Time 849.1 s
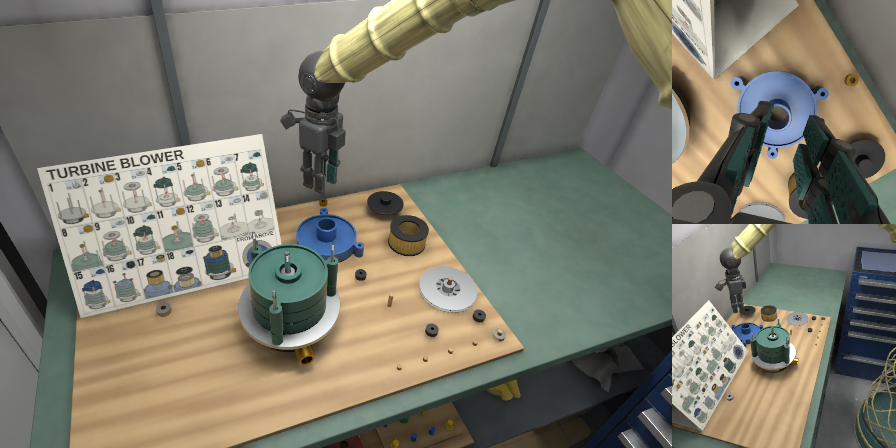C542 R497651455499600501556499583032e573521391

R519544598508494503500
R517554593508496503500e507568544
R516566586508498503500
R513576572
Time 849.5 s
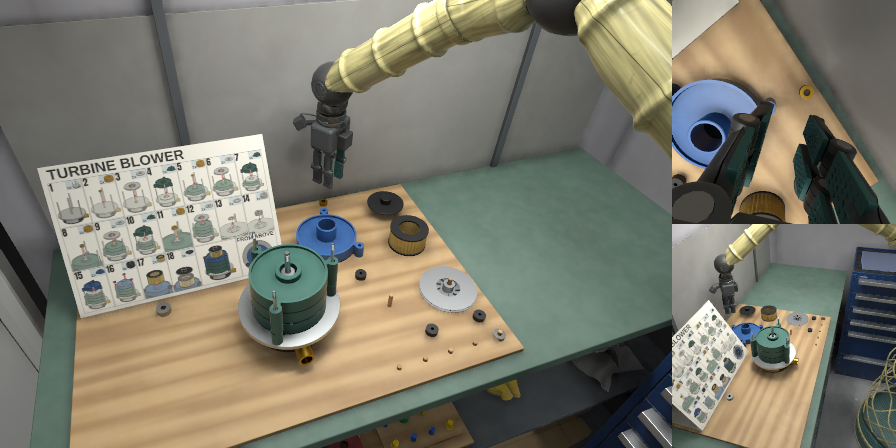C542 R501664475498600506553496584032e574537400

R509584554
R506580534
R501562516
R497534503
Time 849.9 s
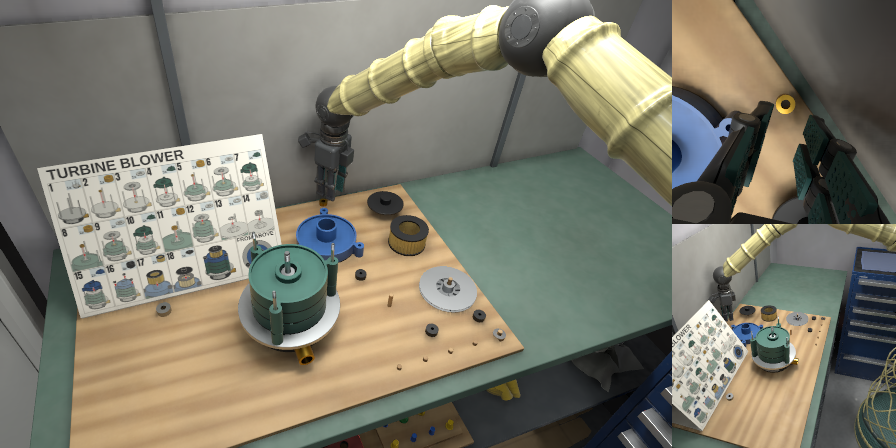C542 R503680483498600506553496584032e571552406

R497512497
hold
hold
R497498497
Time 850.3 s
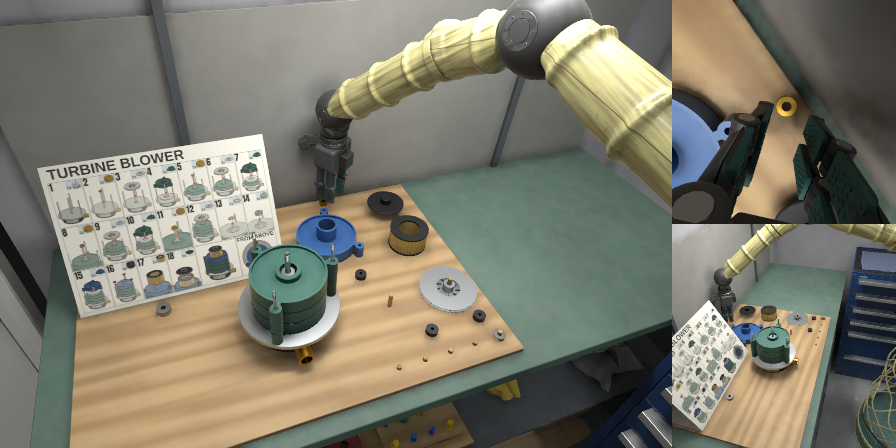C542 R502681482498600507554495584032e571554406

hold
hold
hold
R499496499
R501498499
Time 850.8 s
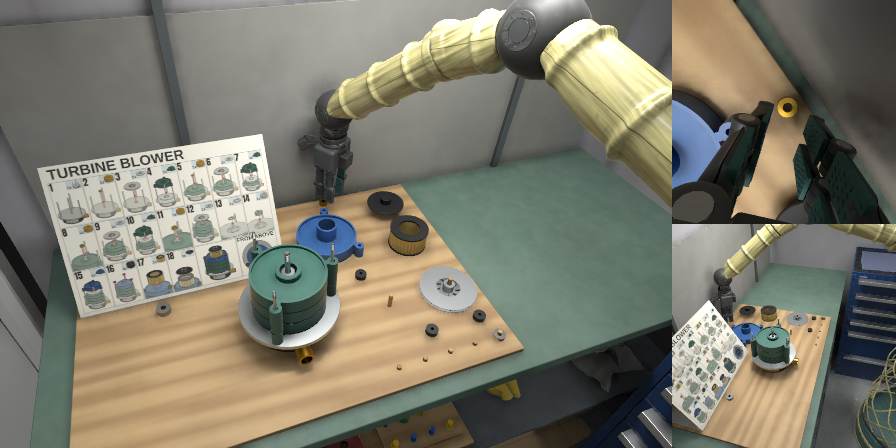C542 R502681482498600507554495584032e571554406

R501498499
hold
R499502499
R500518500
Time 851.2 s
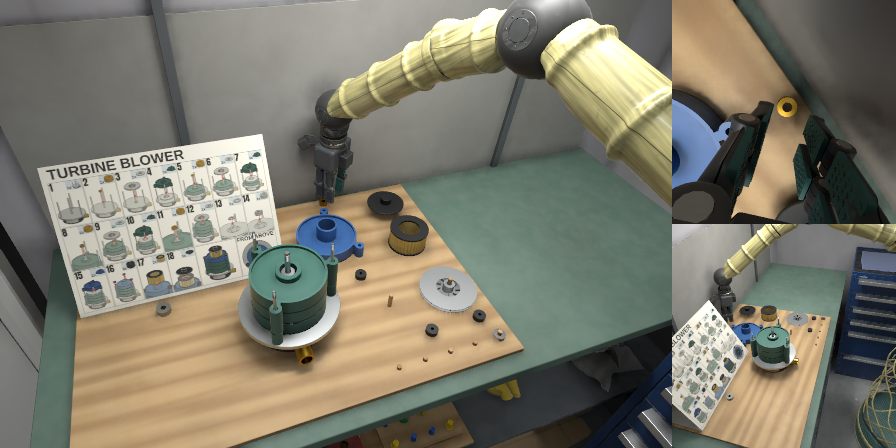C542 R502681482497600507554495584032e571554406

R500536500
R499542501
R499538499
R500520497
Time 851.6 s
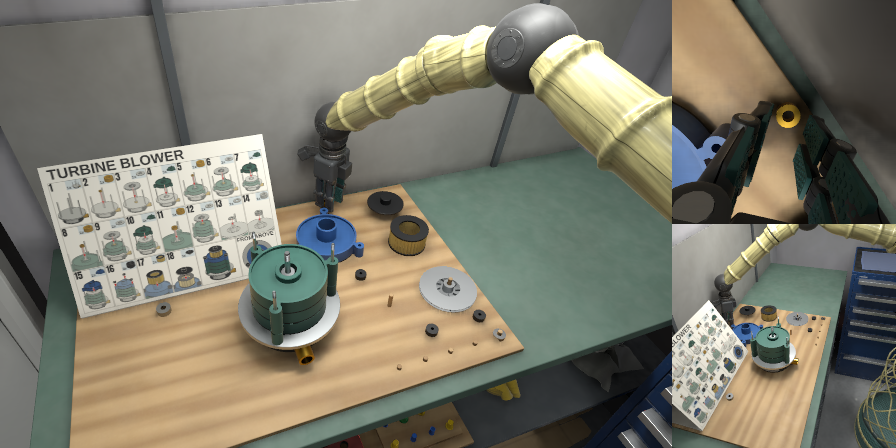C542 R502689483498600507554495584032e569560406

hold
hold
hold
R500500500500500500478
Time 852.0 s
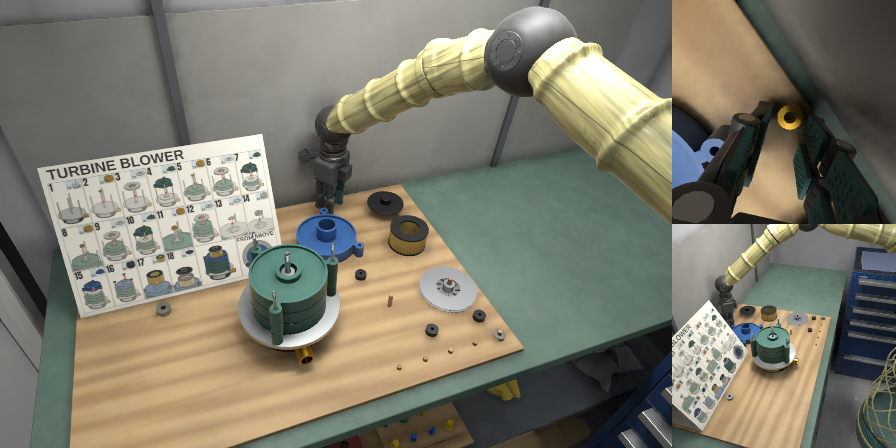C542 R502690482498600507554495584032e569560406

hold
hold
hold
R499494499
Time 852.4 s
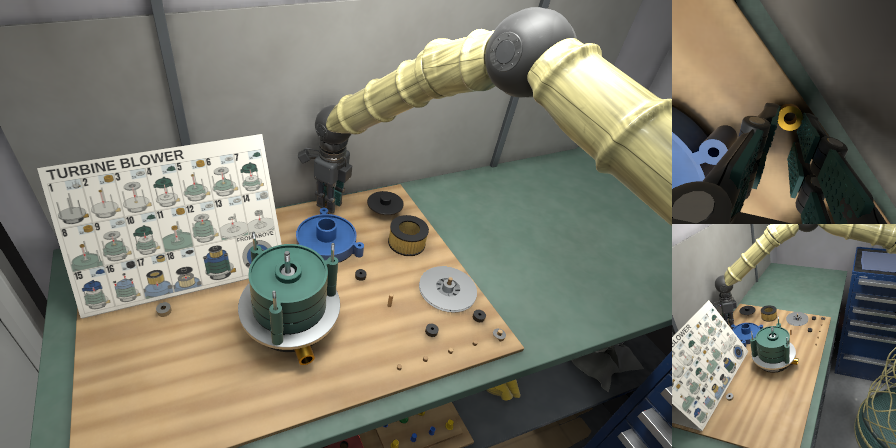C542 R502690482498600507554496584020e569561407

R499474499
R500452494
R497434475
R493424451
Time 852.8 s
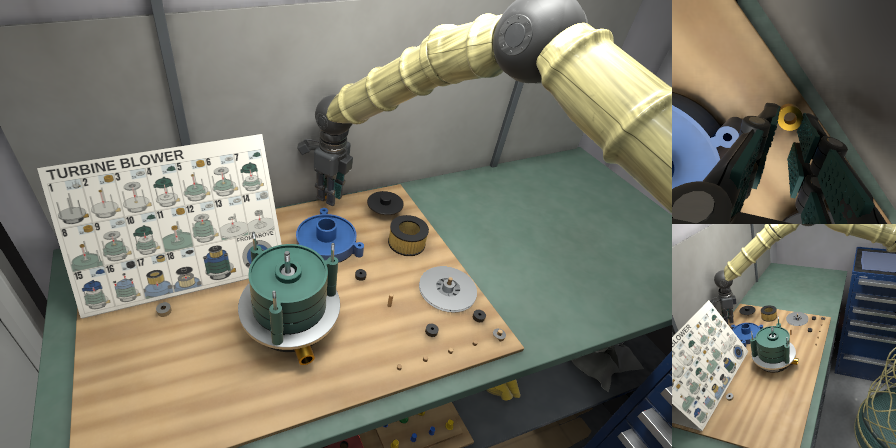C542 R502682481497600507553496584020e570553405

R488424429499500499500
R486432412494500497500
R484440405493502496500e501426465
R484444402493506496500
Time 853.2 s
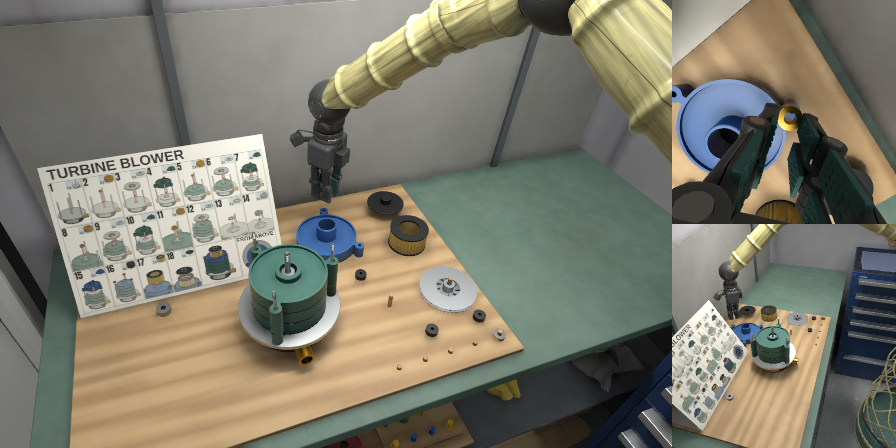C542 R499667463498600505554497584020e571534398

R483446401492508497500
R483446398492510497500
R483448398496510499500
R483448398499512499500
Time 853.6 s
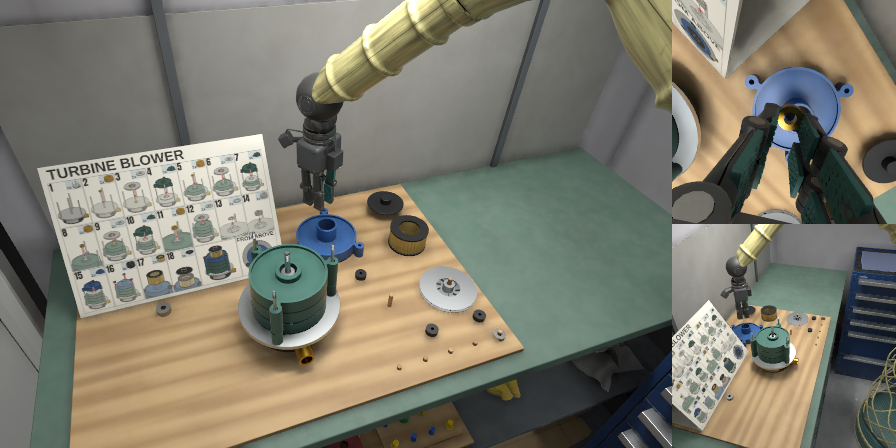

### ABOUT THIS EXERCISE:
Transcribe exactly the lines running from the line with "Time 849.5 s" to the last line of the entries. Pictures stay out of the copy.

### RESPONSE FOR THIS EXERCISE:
Time 849.5 s
C542 R501664475498600506553496584032e574537400

R509584554
R506580534
R501562516
R497534503
Time 849.9 s
C542 R503680483498600506553496584032e571552406

R497512497
hold
hold
R497498497
Time 850.3 s
C542 R502681482498600507554495584032e571554406

hold
hold
hold
R499496499
R501498499
Time 850.8 s
C542 R502681482498600507554495584032e571554406

R501498499
hold
R499502499
R500518500
Time 851.2 s
C542 R502681482497600507554495584032e571554406

R500536500
R499542501
R499538499
R500520497
Time 851.6 s
C542 R502689483498600507554495584032e569560406

hold
hold
hold
R500500500500500500478
Time 852.0 s
C542 R502690482498600507554495584032e569560406

hold
hold
hold
R499494499
Time 852.4 s
C542 R502690482498600507554496584020e569561407

R499474499
R500452494
R497434475
R493424451
Time 852.8 s
C542 R502682481497600507553496584020e570553405

R488424429499500499500
R486432412494500497500
R484440405493502496500e501426465
R484444402493506496500
Time 853.2 s
C542 R499667463498600505554497584020e571534398

R483446401492508497500
R483446398492510497500
R483448398496510499500
R483448398499512499500
Time 853.6 s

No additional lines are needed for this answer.